Does your patient limp or favor one leg while walking to reduce pain? They may be suffering from antalgic gait. Antalgic gait is characterized by: 

  • A shortened stance phase on the affected leg
  • A shortened stride length and a faster swing phase on the other leg
  • Use of an assistive device to reduce weight bearing on the affected leg

A variety of conditions can cause an antalgic gait pattern, including: 

  • Arthritis
  • Bursitis
  • Hip fractures
  • Muscle strains

Antalgic gait may be a sign of an underlying health problem that requires evaluation and treatment. Treatment for antalgic gait may include physical therapy, pain management, or surgery to address the underlying condition.

4. Trendelenburg Gait

Trendelenburg gait may cause excessive hip drop and lateral sway of the trunk while walking. It is characterized by: 

  • Unsteady, waddling gait pattern
  • The patient may appear to be leaning to one side while walking

Trendelenburg gait patterns may be caused by a variety of conditions, such as: 

  • Hip arthritis
  • Hip dysplasia
  • Nerve damage

Treatment for Trendelenburg gait may include physical therapy, strengthening exercises, or surgical interventions to address the underlying condition.

5. Ataxic Gait

If your patient walks unsteadily with poor coordination and balance and experiences tremors or involuntary movements while walking, they may have an ataxic gait pattern. Ataxic gait is characterized by: 

  • A wide base of support
  • Irregular step length
  • A tendency to stumble or fall

Ataxic gait can be caused by the following conditions: 

  • Cerebellar ataxia
  • Multiple sclerosis
  • Alcoholism
  • Head Injuries
  • Side effects of certain medications

Ataxic gait is typically caused by damage to the cerebellum, which is the part of the brain responsible for coordination and balance. Treatment for ataxic gait includes physical therapy, occupational therapy, or medication to manage symptoms.

Can Physical Therapy Help Gait Abnormalities?

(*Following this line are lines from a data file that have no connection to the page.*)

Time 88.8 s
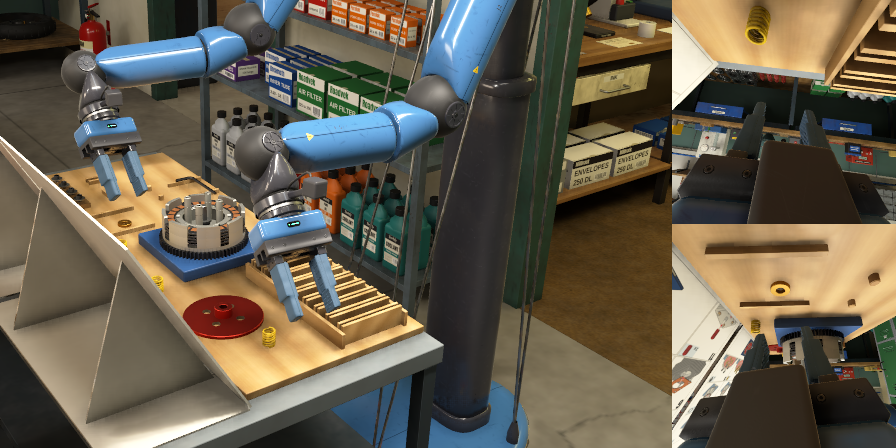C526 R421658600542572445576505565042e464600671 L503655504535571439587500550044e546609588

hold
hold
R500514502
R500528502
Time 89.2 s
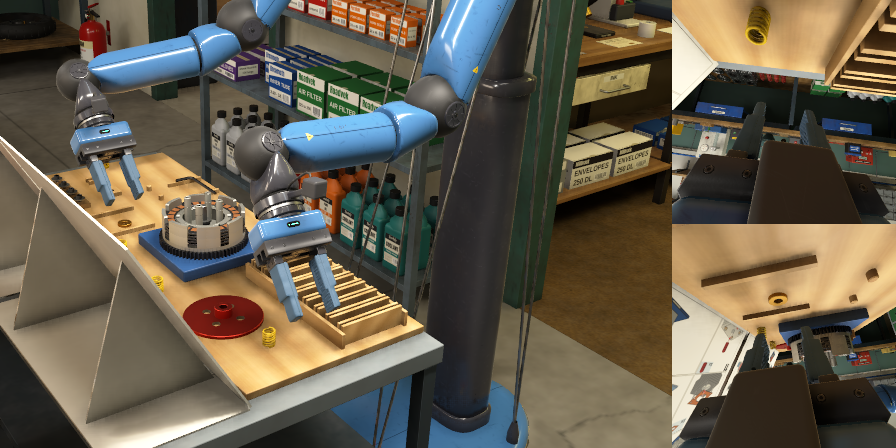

Yes, physical therapy can be very effective in improving gait abnormalities. Physical therapists are trained to identify underlying causes of gait abnormalities. They can develop personalized treatment plans for their patients to address the specific needs of the individual. 

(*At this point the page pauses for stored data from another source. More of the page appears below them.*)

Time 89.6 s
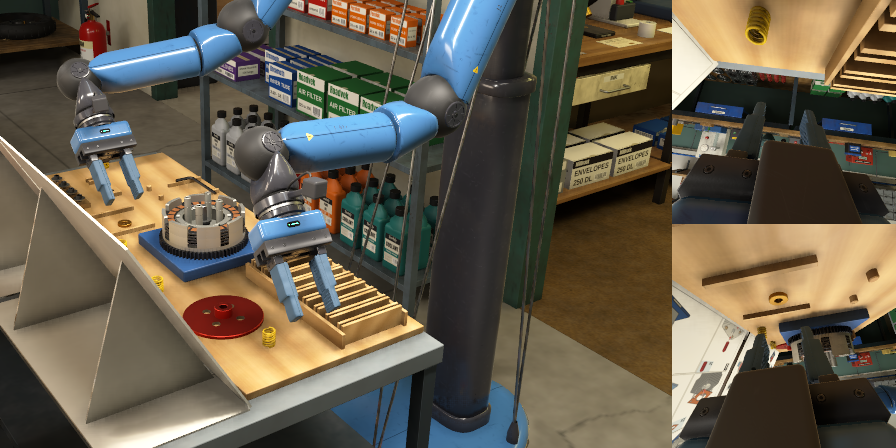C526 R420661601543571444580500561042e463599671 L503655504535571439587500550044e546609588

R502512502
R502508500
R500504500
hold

Physical therapy interventions for gait abnormalities may include: 

  • Strengthening exercises to improve muscle strength and coordination
  • Stretching exercises to improve range of motion and flexibility
  • Balance training to improve stability and reduce the risk of falls
  • Gait training to improve walking mechanics
  • Assistive devices to improve stability and reduce the risk of falls
  • Pain management techniques to reduce discomfort

Physical therapy can allow your patients to improve their gait, reduce pain and discomfort, increase mobility and independence, and reduce the risk of falls associated with gait abnormalities.

How Can I Reduce the Patient’s Fear of Falling During Physical Therapy?

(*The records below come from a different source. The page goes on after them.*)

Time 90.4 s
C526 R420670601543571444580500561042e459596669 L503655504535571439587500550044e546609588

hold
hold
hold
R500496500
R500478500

The fear of falling is a very common concern, especially among the elderly. Reduce the chance of a patient falling by following these tips: 

  1. Communicate with your patient: develop a plan for your patient if they have a fear of falling. Modify their exercises to keep the patient safe from falling at all times. 
  2. Use assistive devices: Using assistive devices such as the Solo-Step safety overhead track and harness system can keep your patients more stable and confident during physical therapy. 
  3. Practice balance exercises: Practice exercises with your patients in order to teach them exercises that improve balance and coordination. 
  4. Take it slow: start with simple exercises and gradually increase the difficulty level as your patient gains strength and confidence. 
  5. Recommend appropriate footwear: Your patient should be wearing supportive and comfortable shoes in order to maintain balance and reduce the risk of slipping. 
  6. Keep your patient focused: Have your patient focus on the current exercise and breathing. Try to make the activity fun and engaging for the patient!
  7. Be patient: Progress takes time, and it’s okay to take things slow. Celebrate small successes along the way. A little confidence goes a long way! 

Following these tips will help you effectively treat your patient’s gait abnormality, reduce their fear of falling, and improve your patient’s balance and mobility!